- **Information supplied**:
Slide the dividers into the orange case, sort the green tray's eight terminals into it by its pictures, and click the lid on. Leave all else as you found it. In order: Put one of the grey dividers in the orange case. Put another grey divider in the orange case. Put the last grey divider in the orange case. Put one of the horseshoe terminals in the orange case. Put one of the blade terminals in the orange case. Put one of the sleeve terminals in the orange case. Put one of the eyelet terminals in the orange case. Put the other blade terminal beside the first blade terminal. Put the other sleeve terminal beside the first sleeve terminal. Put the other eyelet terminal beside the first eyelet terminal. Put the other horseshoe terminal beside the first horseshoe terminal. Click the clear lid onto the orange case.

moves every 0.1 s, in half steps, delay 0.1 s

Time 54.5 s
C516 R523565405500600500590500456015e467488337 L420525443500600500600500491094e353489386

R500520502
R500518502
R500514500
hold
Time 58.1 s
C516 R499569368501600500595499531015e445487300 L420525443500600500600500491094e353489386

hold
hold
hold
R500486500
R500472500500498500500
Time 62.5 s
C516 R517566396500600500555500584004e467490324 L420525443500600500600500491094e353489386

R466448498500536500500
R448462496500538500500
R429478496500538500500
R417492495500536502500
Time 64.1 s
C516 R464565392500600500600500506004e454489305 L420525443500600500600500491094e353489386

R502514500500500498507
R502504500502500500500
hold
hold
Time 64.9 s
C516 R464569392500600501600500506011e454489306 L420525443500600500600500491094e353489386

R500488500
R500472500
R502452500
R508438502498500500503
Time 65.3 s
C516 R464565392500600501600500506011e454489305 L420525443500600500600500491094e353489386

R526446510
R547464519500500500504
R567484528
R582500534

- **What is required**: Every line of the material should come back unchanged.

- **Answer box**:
Slide the dividers into the orange case, sort the green tray's eight terminals into it by its pictures, and click the lid on. Leave all else as you found it. In order: Put one of the grey dividers in the orange case. Put another grey divider in the orange case. Put the last grey divider in the orange case. Put one of the horseshoe terminals in the orange case. Put one of the blade terminals in the orange case. Put one of the sleeve terminals in the orange case. Put one of the eyelet terminals in the orange case. Put the other blade terminal beside the first blade terminal. Put the other sleeve terminal beside the first sleeve terminal. Put the other eyelet terminal beside the first eyelet terminal. Put the other horseshoe terminal beside the first horseshoe terminal. Click the clear lid onto the orange case.

moves every 0.1 s, in half steps, delay 0.1 s

Time 54.5 s
C516 R523565405500600500590500456015e467488337 L420525443500600500600500491094e353489386

R500520502
R500518502
R500514500
hold
Time 58.1 s
C516 R499569368501600500595499531015e445487300 L420525443500600500600500491094e353489386

hold
hold
hold
R500486500
R500472500500498500500
Time 62.5 s
C516 R517566396500600500555500584004e467490324 L420525443500600500600500491094e353489386

R466448498500536500500
R448462496500538500500
R429478496500538500500
R417492495500536502500
Time 64.1 s
C516 R464565392500600500600500506004e454489305 L420525443500600500600500491094e353489386

R502514500500500498507
R502504500502500500500
hold
hold
Time 64.9 s
C516 R464569392500600501600500506011e454489306 L420525443500600500600500491094e353489386

R500488500
R500472500
R502452500
R508438502498500500503
Time 65.3 s
C516 R464565392500600501600500506011e454489305 L420525443500600500600500491094e353489386

R526446510
R547464519500500500504
R567484528
R582500534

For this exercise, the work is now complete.